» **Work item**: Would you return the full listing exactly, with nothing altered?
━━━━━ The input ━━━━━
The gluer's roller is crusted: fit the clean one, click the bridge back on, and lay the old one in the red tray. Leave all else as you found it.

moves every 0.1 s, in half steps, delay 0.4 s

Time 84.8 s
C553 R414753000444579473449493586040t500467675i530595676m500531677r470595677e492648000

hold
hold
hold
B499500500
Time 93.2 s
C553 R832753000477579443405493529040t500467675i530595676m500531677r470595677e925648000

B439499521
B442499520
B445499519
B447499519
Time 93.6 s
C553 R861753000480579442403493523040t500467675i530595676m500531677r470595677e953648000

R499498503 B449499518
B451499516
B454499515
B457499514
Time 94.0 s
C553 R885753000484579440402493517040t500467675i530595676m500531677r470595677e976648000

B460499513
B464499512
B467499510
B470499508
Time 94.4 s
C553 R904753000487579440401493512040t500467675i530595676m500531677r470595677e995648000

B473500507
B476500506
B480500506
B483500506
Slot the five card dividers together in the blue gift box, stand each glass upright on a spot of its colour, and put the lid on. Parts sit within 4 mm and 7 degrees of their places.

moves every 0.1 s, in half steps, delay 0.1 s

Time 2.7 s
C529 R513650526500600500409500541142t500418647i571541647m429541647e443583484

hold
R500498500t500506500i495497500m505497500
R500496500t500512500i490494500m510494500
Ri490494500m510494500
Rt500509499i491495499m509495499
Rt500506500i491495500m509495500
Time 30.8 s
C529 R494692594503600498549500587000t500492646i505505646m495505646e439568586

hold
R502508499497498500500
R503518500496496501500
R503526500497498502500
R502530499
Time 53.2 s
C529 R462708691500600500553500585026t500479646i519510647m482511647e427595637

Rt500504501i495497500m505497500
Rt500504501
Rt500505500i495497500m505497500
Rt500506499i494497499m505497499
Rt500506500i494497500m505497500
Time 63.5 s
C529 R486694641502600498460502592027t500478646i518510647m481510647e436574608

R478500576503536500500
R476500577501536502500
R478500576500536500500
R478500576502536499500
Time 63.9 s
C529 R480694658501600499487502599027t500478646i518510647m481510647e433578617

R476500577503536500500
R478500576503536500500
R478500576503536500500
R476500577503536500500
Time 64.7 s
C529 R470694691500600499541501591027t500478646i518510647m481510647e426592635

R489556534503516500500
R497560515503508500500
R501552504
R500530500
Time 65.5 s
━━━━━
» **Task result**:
The gluer's roller is crusted: fit the clean one, click the bridge back on, and lay the old one in the red tray. Leave all else as you found it.

moves every 0.1 s, in half steps, delay 0.4 s

Time 84.8 s
C553 R414753000444579473449493586040t500467675i530595676m500531677r470595677e492648000

hold
hold
hold
B499500500
Time 93.2 s
C553 R832753000477579443405493529040t500467675i530595676m500531677r470595677e925648000

B439499521
B442499520
B445499519
B447499519
Time 93.6 s
C553 R861753000480579442403493523040t500467675i530595676m500531677r470595677e953648000

R499498503 B449499518
B451499516
B454499515
B457499514
Time 94.0 s
C553 R885753000484579440402493517040t500467675i530595676m500531677r470595677e976648000

B460499513
B464499512
B467499510
B470499508
Time 94.4 s
C553 R904753000487579440401493512040t500467675i530595676m500531677r470595677e995648000

B473500507
B476500506
B480500506
B483500506
Slot the five card dividers together in the blue gift box, stand each glass upright on a spot of its colour, and put the lid on. Parts sit within 4 mm and 7 degrees of their places.

moves every 0.1 s, in half steps, delay 0.1 s

Time 2.7 s
C529 R513650526500600500409500541142t500418647i571541647m429541647e443583484

hold
R500498500t500506500i495497500m505497500
R500496500t500512500i490494500m510494500
Ri490494500m510494500
Rt500509499i491495499m509495499
Rt500506500i491495500m509495500
Time 30.8 s
C529 R494692594503600498549500587000t500492646i505505646m495505646e439568586

hold
R502508499497498500500
R503518500496496501500
R503526500497498502500
R502530499
Time 53.2 s
C529 R462708691500600500553500585026t500479646i519510647m482511647e427595637

Rt500504501i495497500m505497500
Rt500504501
Rt500505500i495497500m505497500
Rt500506499i494497499m505497499
Rt500506500i494497500m505497500
Time 63.5 s
C529 R486694641502600498460502592027t500478646i518510647m481510647e436574608

R478500576503536500500
R476500577501536502500
R478500576500536500500
R478500576502536499500
Time 63.9 s
C529 R480694658501600499487502599027t500478646i518510647m481510647e433578617

R476500577503536500500
R478500576503536500500
R478500576503536500500
R476500577503536500500
Time 64.7 s
C529 R470694691500600499541501591027t500478646i518510647m481510647e426592635

R489556534503516500500
R497560515503508500500
R501552504
R500530500
Time 65.5 s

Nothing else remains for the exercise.